I glance at the door and bite my lip. Trying to find the exit is still a good plan, but I can’t move as fast as the vampires outside, and if Lizzie figures out I stole from her, she’ll come after me. And not in a fun way.
But the portal? I can go through it and ensure no one can follow. It won’t stop her from hunting me, but I’ve spent my entire life learning to lose myself. I can stay ahead of her long enough for her mother to send her off to do some murderous shit or for Lizzie to find some other poor soul to torment.
Easy peasy.
The words feel like a lie, so I ignore them.
It takes two precious minutes to cut my thumb and carve a quick spell onto the mirror frame. Once I trigger it, it will explode in thirty seconds, closing the portal behind me. A risk, but giving Lizzie a direct way to follow me is riskier.
I hope.
There’s no time to hesitate. I pull my shirt open a bit more to reveal the network of tattoos on my chest. Each is a prepped spell, just waiting for a bit of blood to activate it. I press my bleeding finger to the one in the center of my chest, drawing a shield around me. It will only hold as long as my concentration and power do, but I don’t know what I’m walking into.
The door flies open as I take one step into the portal. Lizzie rushes into the room. “What the fuck are you doing?”
“Escaping.” I just have to trigger the spell to destroy the mirror after I step through. Damn it, I’m going to have to time this right.
My backpack clinks as I shift farther into the mirror. She narrows her eyes. “You didn’t.”
“Don’t know what you’re talking about.” My heart is beating so fast, she has to be able to sense the lie. I need to go and I need to go now.
I thought all warmth was gone from Lizzie. Turns out I was wrong. The last bit of softness disappears and she bares her fangs at me. “Drop the bag right now, Evelyn.”
It’s the smart thing to do, but I haven’t been doing the smart thing for a long time. No reason to start now. “Nope.” One last deep breath and I trigger the spell on the mirror frame.
Lizzie lunges for me, but it’s too late.
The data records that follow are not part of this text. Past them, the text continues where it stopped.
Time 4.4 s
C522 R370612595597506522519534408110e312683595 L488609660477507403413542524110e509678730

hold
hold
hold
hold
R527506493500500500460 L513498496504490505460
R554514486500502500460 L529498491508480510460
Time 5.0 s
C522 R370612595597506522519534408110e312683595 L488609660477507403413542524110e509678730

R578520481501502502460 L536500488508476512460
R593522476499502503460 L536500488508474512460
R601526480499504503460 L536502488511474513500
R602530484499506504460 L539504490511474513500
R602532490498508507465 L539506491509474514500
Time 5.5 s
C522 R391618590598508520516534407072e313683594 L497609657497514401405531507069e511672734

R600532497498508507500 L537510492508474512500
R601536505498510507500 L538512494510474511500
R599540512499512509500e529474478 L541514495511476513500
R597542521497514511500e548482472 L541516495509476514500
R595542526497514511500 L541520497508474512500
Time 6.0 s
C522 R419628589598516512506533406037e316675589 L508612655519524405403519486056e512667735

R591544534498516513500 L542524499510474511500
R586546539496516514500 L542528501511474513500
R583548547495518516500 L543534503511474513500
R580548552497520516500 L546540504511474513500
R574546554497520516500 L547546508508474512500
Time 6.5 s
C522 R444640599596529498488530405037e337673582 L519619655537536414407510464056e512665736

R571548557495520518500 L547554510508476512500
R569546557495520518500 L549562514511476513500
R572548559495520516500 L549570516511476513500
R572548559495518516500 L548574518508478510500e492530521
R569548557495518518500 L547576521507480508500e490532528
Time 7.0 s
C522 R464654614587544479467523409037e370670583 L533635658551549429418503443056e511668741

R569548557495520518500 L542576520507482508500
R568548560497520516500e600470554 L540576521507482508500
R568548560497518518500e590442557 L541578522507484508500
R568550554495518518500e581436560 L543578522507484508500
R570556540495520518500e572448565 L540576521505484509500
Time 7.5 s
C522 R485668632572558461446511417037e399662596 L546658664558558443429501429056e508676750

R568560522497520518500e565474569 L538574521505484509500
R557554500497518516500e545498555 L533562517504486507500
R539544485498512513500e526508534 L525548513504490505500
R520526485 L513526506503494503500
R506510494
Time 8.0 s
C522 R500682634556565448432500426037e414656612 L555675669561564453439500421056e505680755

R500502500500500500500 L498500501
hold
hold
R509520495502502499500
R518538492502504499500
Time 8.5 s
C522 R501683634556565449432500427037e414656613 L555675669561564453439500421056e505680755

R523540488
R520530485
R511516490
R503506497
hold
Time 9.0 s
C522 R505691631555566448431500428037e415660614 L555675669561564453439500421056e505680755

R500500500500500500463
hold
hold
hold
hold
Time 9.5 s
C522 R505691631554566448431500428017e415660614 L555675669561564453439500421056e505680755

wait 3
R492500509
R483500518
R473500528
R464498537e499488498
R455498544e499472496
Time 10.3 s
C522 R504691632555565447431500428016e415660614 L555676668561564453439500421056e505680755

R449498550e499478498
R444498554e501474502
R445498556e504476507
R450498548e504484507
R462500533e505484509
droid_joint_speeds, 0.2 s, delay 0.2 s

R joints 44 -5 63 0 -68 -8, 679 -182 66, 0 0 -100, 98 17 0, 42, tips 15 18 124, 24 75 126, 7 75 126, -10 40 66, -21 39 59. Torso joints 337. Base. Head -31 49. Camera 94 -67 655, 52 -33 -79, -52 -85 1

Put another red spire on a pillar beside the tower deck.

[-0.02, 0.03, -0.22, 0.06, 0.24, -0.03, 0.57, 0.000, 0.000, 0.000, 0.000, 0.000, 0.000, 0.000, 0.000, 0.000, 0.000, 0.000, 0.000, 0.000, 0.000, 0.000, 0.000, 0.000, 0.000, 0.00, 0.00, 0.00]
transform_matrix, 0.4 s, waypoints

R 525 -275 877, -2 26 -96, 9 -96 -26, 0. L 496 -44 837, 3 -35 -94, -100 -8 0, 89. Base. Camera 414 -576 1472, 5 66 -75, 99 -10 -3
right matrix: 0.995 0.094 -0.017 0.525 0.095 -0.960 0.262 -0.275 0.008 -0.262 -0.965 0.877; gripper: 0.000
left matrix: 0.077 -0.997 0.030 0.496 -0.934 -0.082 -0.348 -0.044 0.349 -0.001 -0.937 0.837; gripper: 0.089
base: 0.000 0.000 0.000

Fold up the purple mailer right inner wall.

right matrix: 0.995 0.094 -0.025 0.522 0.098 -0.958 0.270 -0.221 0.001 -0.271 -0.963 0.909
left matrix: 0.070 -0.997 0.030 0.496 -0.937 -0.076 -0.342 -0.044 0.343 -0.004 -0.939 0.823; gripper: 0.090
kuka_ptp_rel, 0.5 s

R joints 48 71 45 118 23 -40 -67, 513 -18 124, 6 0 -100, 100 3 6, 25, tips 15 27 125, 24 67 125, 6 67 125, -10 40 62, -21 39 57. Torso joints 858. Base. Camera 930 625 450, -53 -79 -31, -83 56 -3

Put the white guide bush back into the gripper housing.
The last thing I see is her furious face as she screams. “I’m going to fucking kill you!” Then the mirror explodes, cutting us off from each other.
I realize my mistake the moment it does. This isn’t a direct portal at all. Of course it’s not. I should have known Lizzie wouldn’t keep an open door to somewhere else in her house.
Darkness presses close, thick and syrupy. I can’t see a single thing, can’t breathe, can’t think. Oh gods, please tell me I didn’t flee from Lizzie only to die in this space of nothingness.
Damn it, no. Instinct gets me moving, despite the difficulty it is to take one step and then another. The only other option is holding still and suffocating, and I’m not going out like that. Panic flutters in my chest, screaming through my mind. I’ve heard drowning is a peaceful way to die, but there’s no peace in this. Just terror.
Keep going. Keep moving. One foot in front of the other. You still have strength, and you’re going to fucking use it.
Step after step after step. It feels like the abyss is swallowing me whole, but I’m walking on something, even if I can’t see it. There has to be a way out. There has to be. I just need to find it.
But nothing has changed by the time my lungs start screaming for air. In desperation, I pick up my pace. I don’t have much time left. Hard to say if black dots are dancing across my vision when I can’t see anything at all. The very non-air seeming to fight against me, trying to hold me still and slow me down.
Fuck you.
I’m running now, pumping my arms as fast as I can while my lungs shriek. I clamp my lips together to keep from gasping, but I’m seconds away from my body taking over.
I’m moving so fast, I don’t realize the ground beneath my feet is gone until I’m falling.
Between one blink and the next, the darkness is replaced by pale dawn light. I drag in one glorious salty breath … and then hit something hard enough that everything goes black.